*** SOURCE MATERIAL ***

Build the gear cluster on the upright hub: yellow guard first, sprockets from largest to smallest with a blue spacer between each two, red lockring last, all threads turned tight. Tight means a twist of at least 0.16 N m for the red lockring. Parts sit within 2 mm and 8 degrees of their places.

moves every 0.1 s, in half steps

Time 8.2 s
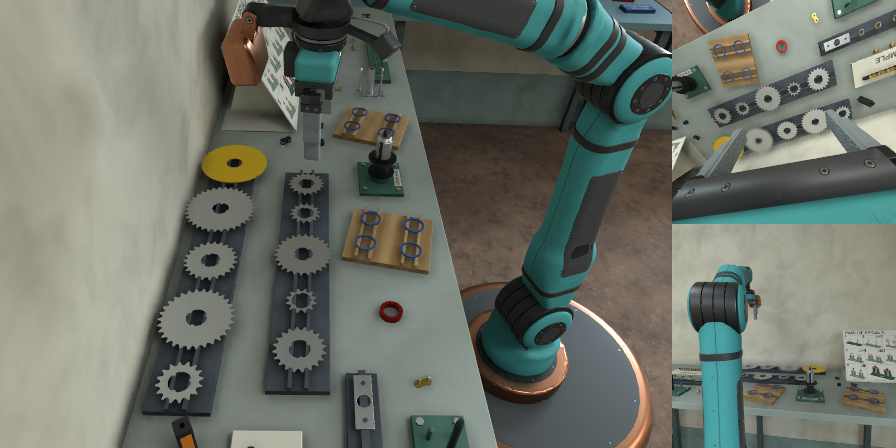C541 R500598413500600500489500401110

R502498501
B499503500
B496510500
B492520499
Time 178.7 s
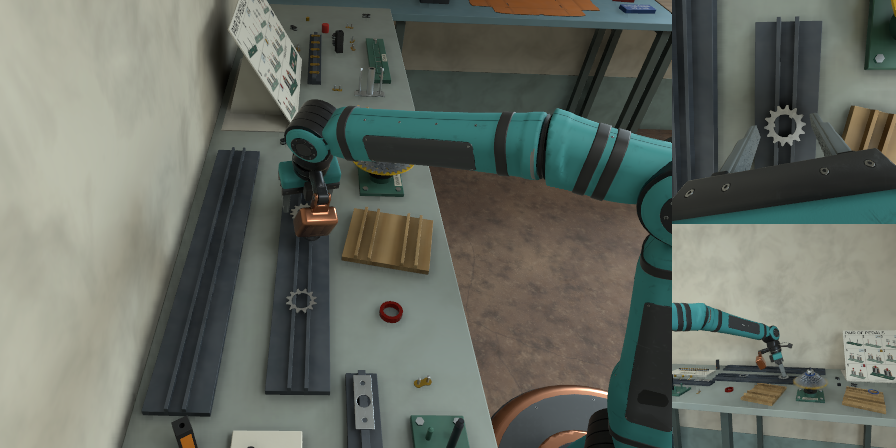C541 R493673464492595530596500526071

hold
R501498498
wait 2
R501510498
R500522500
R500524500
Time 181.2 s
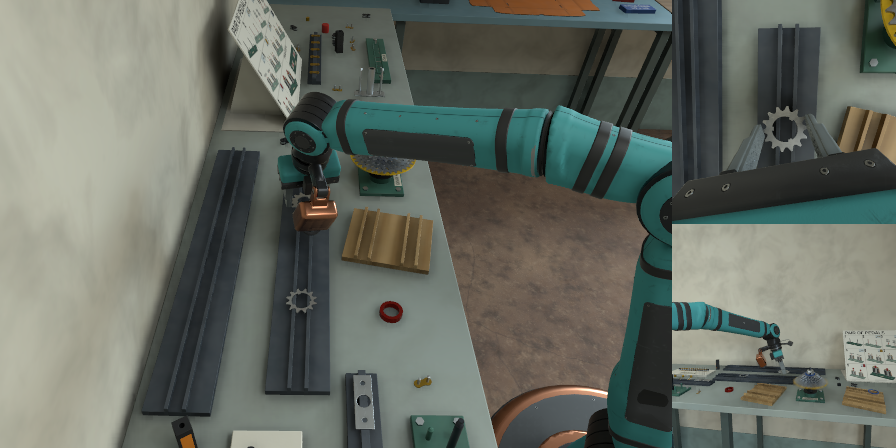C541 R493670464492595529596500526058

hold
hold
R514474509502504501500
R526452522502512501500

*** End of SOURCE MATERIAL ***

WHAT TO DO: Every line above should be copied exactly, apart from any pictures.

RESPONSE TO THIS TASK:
Build the gear cluster on the upright hub: yellow guard first, sprockets from largest to smallest with a blue spacer between each two, red lockring last, all threads turned tight. Tight means a twist of at least 0.16 N m for the red lockring. Parts sit within 2 mm and 8 degrees of their places.

moves every 0.1 s, in half steps

Time 8.2 s
C541 R500598413500600500489500401110

R502498501
B499503500
B496510500
B492520499
Time 178.7 s
C541 R493673464492595530596500526071

hold
R501498498
wait 2
R501510498
R500522500
R500524500
Time 181.2 s
C541 R493670464492595529596500526058

hold
hold
R514474509502504501500
R526452522502512501500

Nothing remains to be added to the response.